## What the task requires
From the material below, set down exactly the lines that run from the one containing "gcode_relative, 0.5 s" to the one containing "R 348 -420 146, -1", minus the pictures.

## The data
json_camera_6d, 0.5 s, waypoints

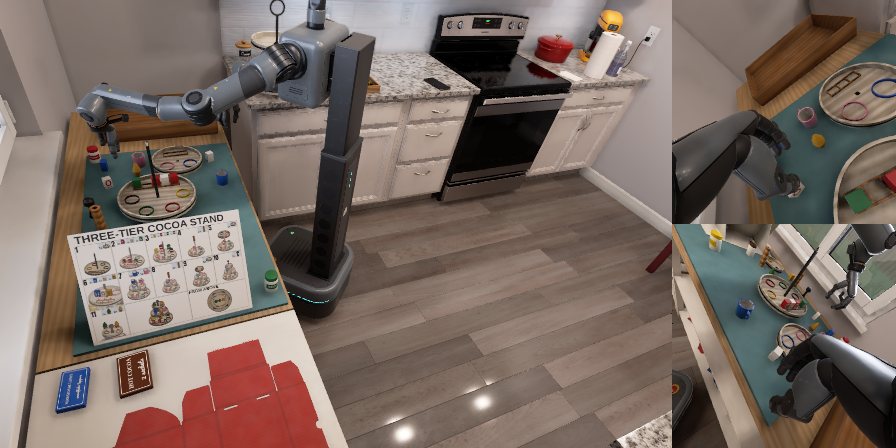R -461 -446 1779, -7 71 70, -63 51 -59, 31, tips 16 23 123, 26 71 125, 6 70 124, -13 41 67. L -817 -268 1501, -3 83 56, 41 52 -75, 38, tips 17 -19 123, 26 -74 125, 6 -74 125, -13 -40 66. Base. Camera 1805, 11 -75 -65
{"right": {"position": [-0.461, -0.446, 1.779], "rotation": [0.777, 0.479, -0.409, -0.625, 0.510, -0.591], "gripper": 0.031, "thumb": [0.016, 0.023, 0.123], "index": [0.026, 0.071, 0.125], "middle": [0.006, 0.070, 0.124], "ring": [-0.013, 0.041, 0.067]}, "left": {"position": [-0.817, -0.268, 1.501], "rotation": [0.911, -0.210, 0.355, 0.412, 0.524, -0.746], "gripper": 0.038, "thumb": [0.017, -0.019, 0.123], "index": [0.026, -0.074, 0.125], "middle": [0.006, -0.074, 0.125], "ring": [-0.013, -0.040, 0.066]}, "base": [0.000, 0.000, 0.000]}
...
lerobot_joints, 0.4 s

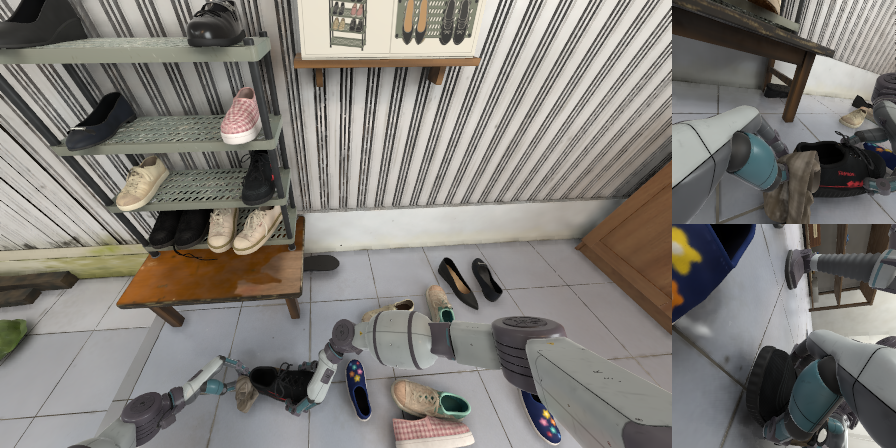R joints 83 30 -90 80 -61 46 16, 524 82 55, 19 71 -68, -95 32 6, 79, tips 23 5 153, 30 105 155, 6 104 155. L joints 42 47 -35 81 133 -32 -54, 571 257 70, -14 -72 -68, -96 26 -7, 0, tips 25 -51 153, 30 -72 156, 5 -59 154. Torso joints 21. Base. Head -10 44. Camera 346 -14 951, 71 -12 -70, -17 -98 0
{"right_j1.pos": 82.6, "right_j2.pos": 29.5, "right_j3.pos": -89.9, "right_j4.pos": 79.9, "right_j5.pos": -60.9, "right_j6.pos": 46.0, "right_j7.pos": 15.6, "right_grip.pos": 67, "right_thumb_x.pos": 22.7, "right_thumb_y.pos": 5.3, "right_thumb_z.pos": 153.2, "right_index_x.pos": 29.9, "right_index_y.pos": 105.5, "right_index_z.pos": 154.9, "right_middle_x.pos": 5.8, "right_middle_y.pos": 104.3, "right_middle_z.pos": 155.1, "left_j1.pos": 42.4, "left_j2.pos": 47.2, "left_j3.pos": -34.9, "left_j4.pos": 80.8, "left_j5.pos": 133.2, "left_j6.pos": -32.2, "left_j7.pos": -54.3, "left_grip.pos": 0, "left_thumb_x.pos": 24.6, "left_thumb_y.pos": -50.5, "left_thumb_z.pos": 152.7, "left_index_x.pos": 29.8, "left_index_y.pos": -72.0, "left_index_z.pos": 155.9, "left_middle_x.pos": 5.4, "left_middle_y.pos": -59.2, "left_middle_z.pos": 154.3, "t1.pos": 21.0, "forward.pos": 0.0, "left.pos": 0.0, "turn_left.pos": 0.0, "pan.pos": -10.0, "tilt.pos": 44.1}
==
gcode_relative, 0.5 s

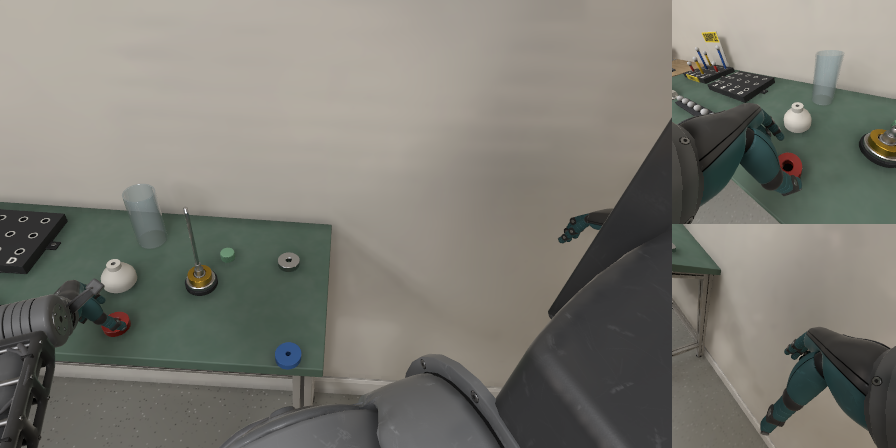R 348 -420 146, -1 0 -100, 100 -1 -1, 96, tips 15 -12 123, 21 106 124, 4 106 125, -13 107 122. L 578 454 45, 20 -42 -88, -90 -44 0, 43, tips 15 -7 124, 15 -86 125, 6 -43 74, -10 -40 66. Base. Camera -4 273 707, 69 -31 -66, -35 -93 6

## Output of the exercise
gcode_relative, 0.5 s

R 348 -420 146, -1 0 -100, 100 -1 -1, 96, tips 15 -12 123, 21 106 124, 4 106 125, -13 107 122. L 578 454 45, 20 -42 -88, -90 -44 0, 43, tips 15 -7 124, 15 -86 125, 6 -43 74, -10 -40 66. Base. Camera -4 273 707, 69 -31 -66, -35 -93 6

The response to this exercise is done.